The shop in the strip plaza in Liverpool was J&R Junction and they moved out to Erie Blvd. East and are still going. I'm just down the street from the old location and yet I was only in there a handful of times. Also primarily an O/Lionel store.
I mostly replied so I could say that same old tightwad was back at Binghamton and I told him no again and he had the audacity to say I don't turn my inventory over much. Well, yes, sparky, this stuff hasn't been out for sale anywhere since November 28th because the shows have all been cancelled.

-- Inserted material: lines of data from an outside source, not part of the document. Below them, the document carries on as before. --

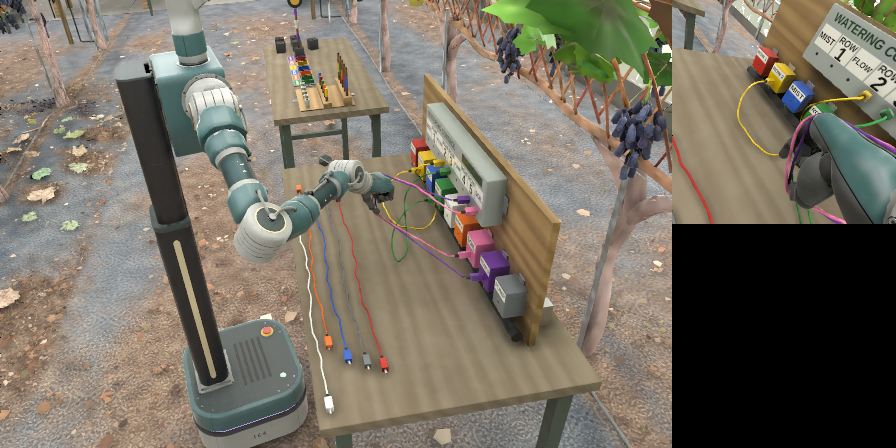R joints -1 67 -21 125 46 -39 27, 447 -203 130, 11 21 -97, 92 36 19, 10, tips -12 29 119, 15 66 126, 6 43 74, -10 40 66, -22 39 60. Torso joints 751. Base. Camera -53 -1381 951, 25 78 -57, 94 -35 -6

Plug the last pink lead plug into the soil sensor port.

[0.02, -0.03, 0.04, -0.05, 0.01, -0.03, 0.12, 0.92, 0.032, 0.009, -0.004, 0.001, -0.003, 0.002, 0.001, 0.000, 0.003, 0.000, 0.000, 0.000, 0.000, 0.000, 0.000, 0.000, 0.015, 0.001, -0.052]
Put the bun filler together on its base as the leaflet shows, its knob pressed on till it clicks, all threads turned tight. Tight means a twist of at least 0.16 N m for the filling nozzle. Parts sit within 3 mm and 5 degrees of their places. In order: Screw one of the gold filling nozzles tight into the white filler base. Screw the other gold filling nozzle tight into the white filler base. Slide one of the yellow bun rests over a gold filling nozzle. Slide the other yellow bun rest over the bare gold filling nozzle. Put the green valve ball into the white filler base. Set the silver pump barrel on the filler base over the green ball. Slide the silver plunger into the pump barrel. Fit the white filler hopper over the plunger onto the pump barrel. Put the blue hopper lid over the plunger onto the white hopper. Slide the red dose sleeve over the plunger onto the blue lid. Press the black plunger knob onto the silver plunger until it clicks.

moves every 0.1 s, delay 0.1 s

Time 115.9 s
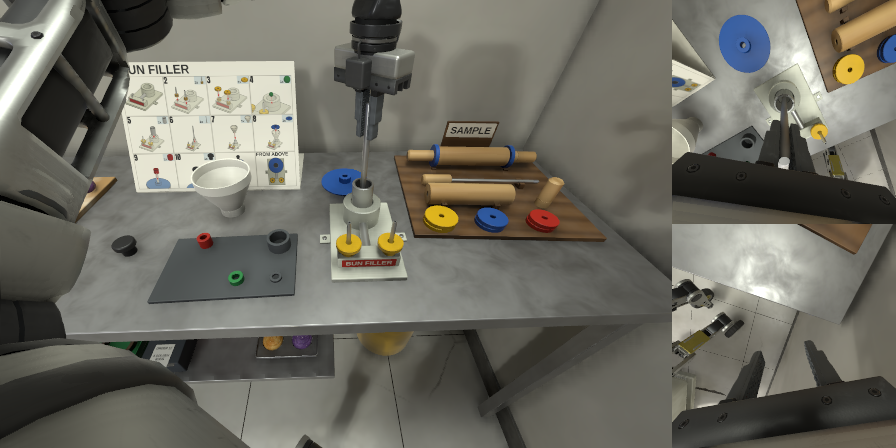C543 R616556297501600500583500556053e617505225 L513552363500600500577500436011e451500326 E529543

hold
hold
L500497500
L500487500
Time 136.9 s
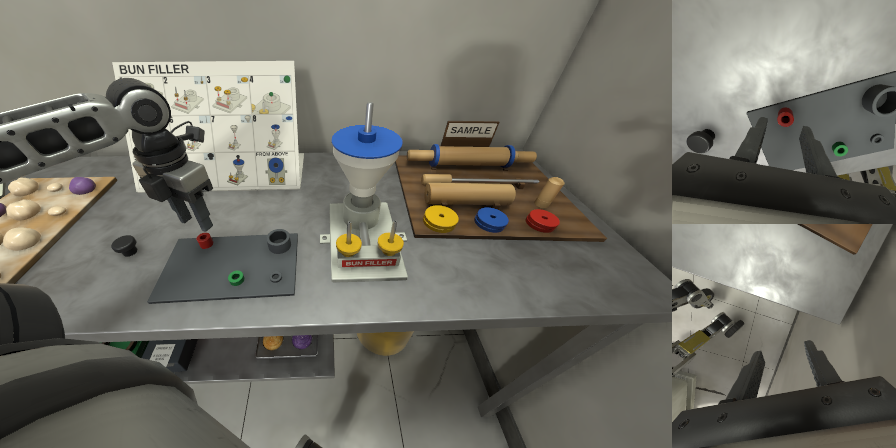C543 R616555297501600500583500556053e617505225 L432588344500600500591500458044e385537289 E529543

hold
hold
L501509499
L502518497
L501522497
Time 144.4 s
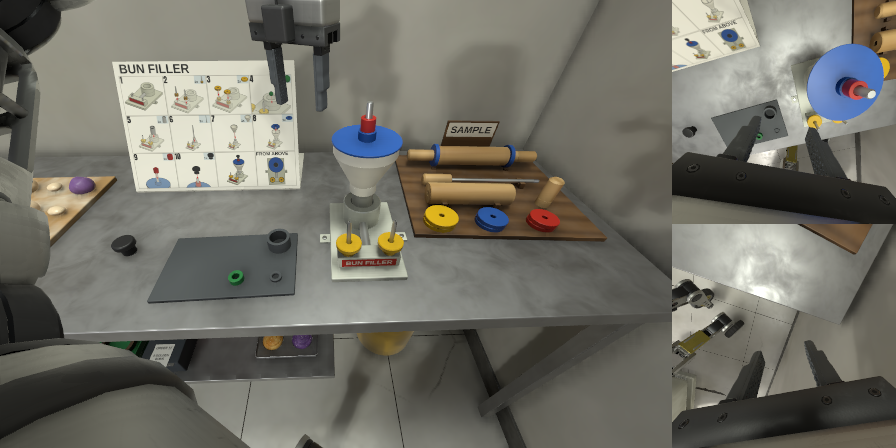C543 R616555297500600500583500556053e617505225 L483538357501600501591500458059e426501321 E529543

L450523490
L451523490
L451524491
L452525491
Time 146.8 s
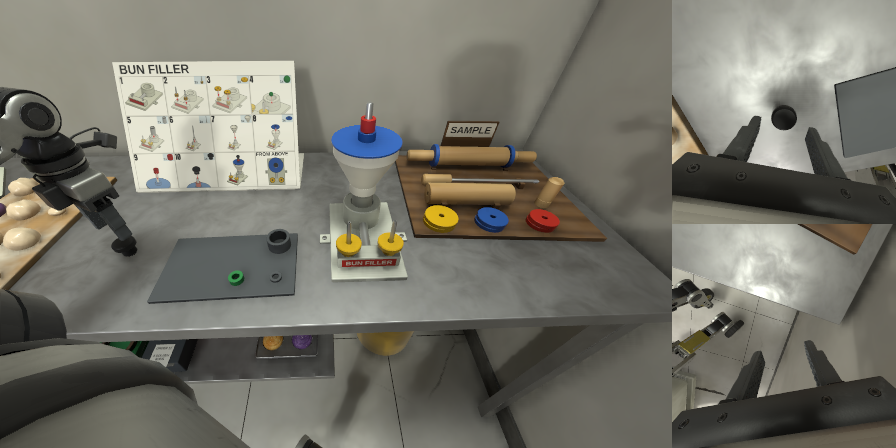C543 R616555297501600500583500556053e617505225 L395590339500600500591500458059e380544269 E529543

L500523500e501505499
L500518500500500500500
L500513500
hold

I sold several of the cars he wanted later in the day to other people. That show was like normal times again, my sales were the second highest since I started doing those Binghamton shows in 2013.
One of the other vendors was talking about having had a large shop, he's down in Elmira and from the sound of it he bought a pre-built shed and put it at the end of his driveway and that's the store. That's not a bad idea really, my sister just got one of those sheds and you can finish the inside how you want, the only disadvantage is no plumbing. For this guy, who sells mostly N scale, it's great.
Atlas has a new Spring Arrivals catalog posted on their website and seems like the Amtrak ones are in it, but there's two versions of it - the one I got emailed has way more in it including U23B's while on the website itself it does not show those, or all the items in the emailed one. The U23B's are curious because while this is about when they *should* show up, the page with all the container shipping dates has nothing on them, no sign of anything on the water right now at all when I read through it.